A const reference is simply that a reference that is const. It does not change the const-ness of the actual object you are passing in.
An example of non-const operator overloading:
Here is an example of operator overloading where the parameter is not const.
I DO NOT RECOMMEND TO DO THIS THOUGH:
class B
{
public:
const B& operator=(B& other)
{
other.x = 3;
x = other.x;
return *this;
}
int x;
};
void main(int argc, char** argv[])
{
B a;
a.x = 33;
B b;
b.x = 44;
a = b;//both a and b will be changed
return 0;
}
A const parameter is const throughout the function using it, it does not change its constness outside of it.

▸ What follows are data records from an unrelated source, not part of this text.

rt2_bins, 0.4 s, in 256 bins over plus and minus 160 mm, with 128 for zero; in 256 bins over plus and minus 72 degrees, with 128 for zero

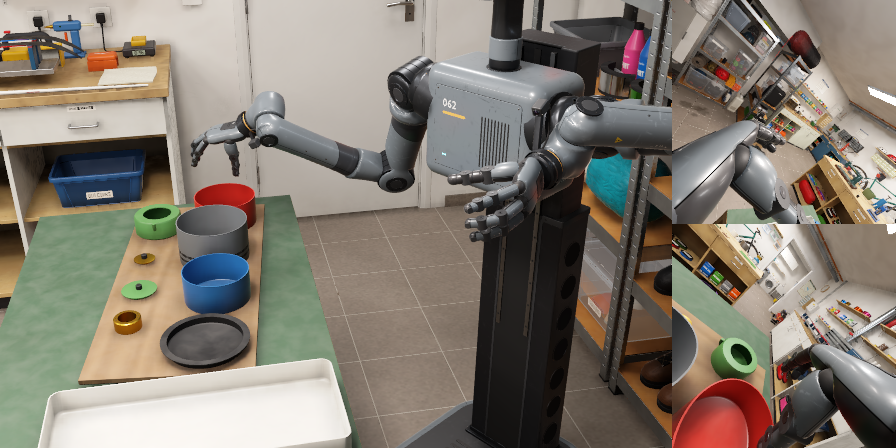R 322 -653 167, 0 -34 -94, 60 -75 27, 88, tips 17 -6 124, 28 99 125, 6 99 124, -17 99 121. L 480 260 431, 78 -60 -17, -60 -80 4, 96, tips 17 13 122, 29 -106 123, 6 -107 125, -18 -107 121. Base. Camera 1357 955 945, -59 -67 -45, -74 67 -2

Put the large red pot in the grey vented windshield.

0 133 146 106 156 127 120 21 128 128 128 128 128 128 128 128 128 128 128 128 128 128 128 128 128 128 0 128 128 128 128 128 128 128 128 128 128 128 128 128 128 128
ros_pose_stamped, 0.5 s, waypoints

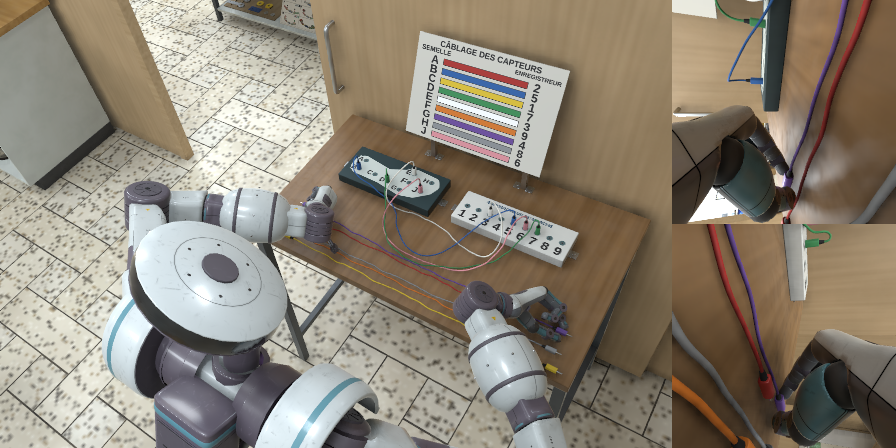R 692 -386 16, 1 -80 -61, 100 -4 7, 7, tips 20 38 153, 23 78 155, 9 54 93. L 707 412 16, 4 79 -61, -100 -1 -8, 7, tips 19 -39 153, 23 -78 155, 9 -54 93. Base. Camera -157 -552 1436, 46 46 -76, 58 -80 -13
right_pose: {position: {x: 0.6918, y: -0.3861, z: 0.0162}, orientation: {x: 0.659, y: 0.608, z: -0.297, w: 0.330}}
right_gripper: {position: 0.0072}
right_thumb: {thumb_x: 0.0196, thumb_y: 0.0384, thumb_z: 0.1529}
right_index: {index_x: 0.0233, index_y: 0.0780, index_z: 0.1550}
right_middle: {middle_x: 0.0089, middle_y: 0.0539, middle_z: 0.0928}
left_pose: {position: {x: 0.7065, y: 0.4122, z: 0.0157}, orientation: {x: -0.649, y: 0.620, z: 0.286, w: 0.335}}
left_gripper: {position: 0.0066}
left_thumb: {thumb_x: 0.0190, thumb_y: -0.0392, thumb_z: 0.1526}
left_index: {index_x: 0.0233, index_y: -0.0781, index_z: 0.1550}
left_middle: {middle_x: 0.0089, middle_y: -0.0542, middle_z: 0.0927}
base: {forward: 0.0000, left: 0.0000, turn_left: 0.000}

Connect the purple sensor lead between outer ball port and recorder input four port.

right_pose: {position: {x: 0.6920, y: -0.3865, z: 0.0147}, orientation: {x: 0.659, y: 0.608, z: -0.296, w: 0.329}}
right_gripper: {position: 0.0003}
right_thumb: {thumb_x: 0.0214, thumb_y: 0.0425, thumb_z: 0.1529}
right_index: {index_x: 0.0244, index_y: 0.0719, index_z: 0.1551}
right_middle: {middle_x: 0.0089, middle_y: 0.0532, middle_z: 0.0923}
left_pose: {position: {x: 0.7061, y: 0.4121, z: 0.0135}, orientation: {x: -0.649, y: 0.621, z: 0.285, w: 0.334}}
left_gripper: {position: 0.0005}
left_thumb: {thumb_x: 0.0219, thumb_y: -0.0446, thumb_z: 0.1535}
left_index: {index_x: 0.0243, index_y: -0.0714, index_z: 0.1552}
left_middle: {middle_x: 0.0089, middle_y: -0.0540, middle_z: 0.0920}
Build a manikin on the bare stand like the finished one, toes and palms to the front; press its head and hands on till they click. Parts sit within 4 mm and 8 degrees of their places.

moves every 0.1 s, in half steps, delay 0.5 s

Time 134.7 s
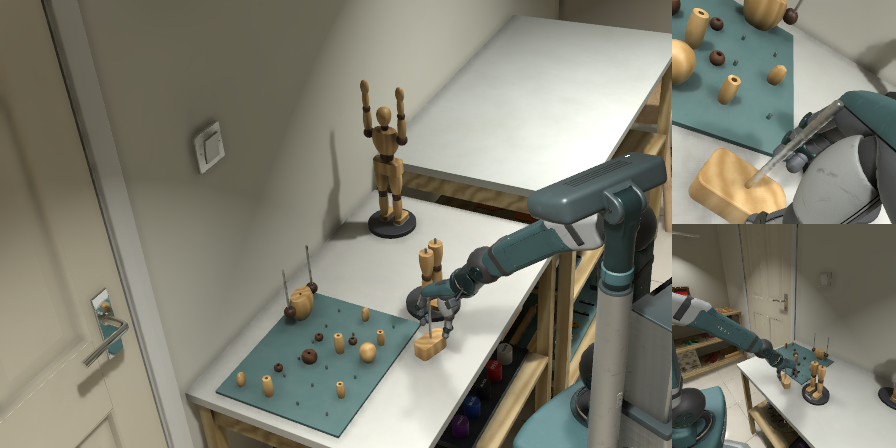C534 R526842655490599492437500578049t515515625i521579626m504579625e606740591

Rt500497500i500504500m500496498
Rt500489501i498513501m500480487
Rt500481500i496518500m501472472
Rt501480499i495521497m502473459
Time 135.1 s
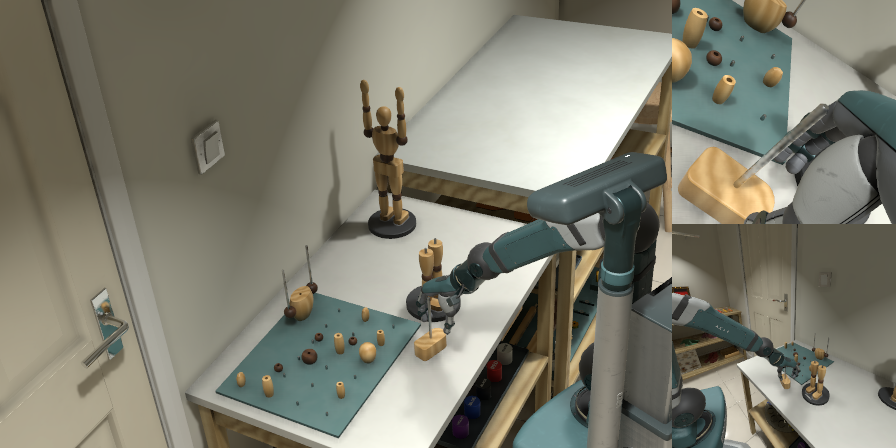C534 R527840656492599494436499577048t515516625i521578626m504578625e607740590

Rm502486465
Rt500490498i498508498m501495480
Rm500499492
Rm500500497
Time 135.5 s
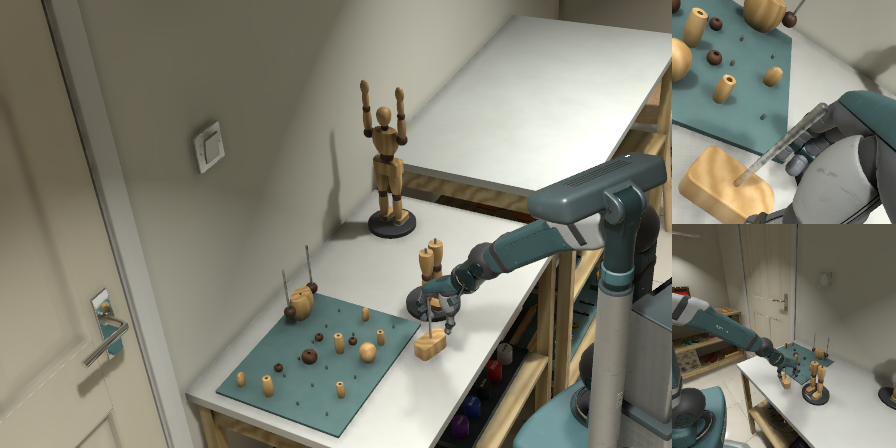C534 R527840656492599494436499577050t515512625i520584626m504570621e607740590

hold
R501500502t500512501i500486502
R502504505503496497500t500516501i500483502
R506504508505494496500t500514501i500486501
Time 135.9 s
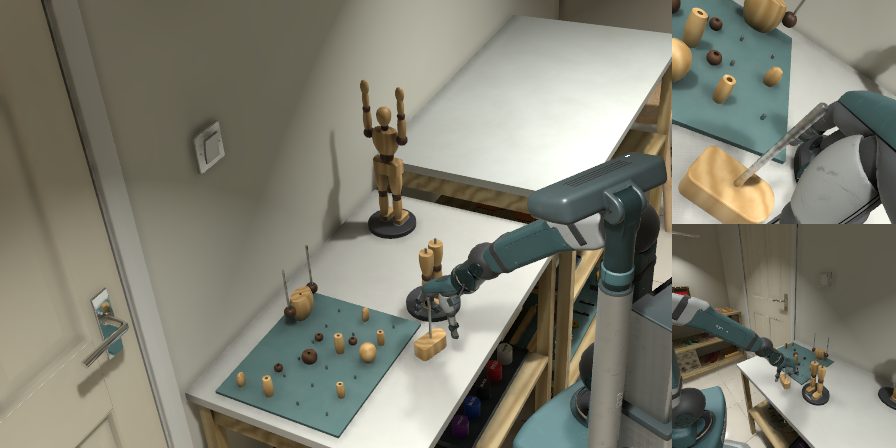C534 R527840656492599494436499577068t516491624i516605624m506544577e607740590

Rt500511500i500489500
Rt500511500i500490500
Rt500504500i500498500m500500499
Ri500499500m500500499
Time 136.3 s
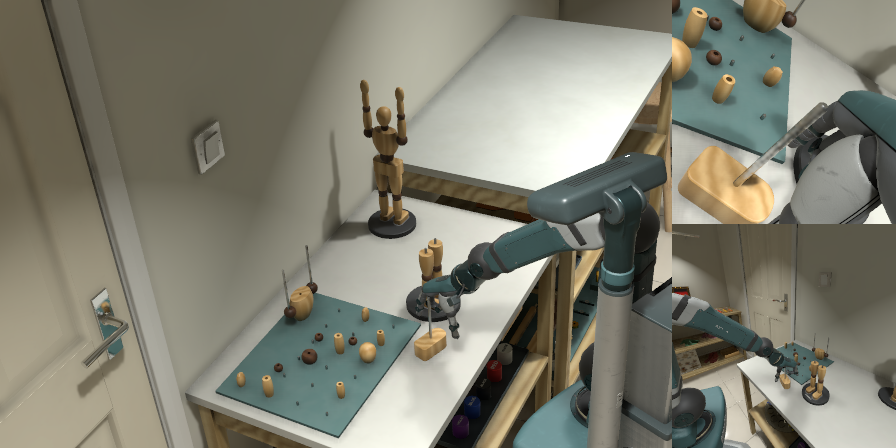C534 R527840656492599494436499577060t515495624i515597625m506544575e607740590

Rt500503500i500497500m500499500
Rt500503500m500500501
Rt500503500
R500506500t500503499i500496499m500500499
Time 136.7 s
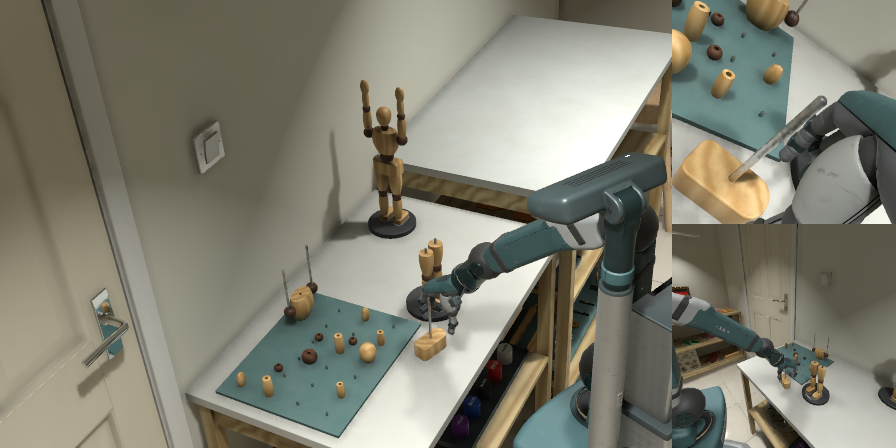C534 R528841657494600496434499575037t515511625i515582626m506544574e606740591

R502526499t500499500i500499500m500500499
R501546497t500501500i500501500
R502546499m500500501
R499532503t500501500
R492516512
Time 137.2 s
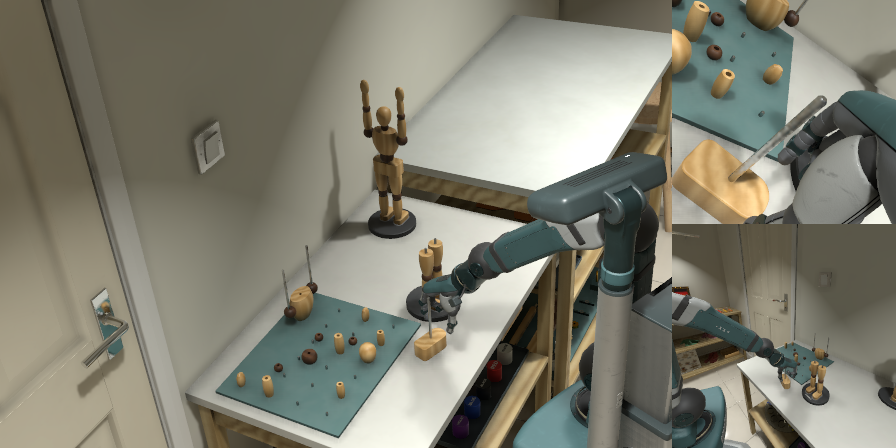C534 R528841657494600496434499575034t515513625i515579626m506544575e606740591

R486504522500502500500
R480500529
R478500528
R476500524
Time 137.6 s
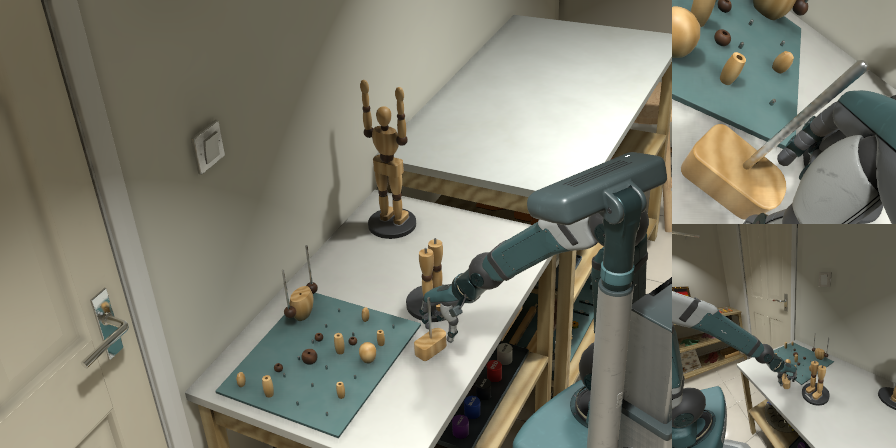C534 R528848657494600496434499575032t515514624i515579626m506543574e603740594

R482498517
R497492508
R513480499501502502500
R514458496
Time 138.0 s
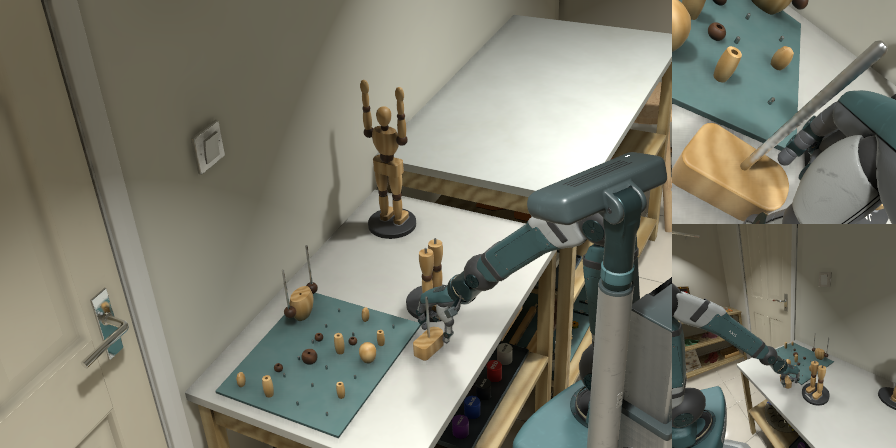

In this case you want to declare a const argument so that your assignment operator accepts both non-const variables and const variables; the latter case, in particular, includes the result of expressions, which is a temporary const variable and which you generally want to support in assignments.
If you used
CVector& CVector::operator= (CVector& param) // no const
then did this:
const CVector& my_vector = GetMyVector();
some_other_vector = my_vector; // call assignment operator - error!
You'll get an error because my_vector is a const CVector& and that can't be cast to a CVector& (non-const reference). It's just the local reference to it inside the operator= function that is const, not the entire object itself.
You can use the non-const variety, but this has two repercussions, one which is functional, and one which is about what you, as the writer of the function, are telling the user.
1) people calling the function that takes a non-const reference would not be able to call it using a const variable
2) when you have a function argument that's a non-const reference, you're signalling, "I reserver the right to change this". Typically, when a user of your function writes a = b;, he doesn't expect b to change.
Note that there's a third option you could use for this, pass-by-value:
CVector& CVector::operator= (CVector param) //no reference
This doesn't have either of the problems I mention above. However, it's very inefficient. Because of these three factors, passing by reference-to-const is preferred, especially in cases like a vector where copying can be expensive.
For the same reason you would use const anywhere: to ensure that future changes to the method don't inadvertently modify the passed in parameter, to help document the interface to notify callers that it is safe to pass param without risk of it changing, and to allow callers to pass in references that are declared as const in the calling code.
Another reason is to allow for conversions. For example:
string s = "foo";
s = "bar";
Here, an implementation might choose to only provide the assignment operator that takes a const reference to a string as a parameter, and depend on the compiler using a constructor to create a temporary string from the char * "bar". This would not work if the op='s parameter was not const, as you cannot bind a temporary to a non-const reference.
The const qualifier makes the passed parameter (in your example it is 'const CVector& param') as read only. The const qualifier ensures that the parameter (param) is not altered inside the operator=() method.
Without the const qualifier, the following is possible:
CVector& CVector::operator= (CVector& param)
{
x=param.x;
y=param.y;
param.x = 10; // some random value
param.y = 100;
return *this;
}
The above method alters the right hand side operand 'param' after assigning the value to the left hand side operand. The const qualifier helps you not to violate the semantics of the assignment operation.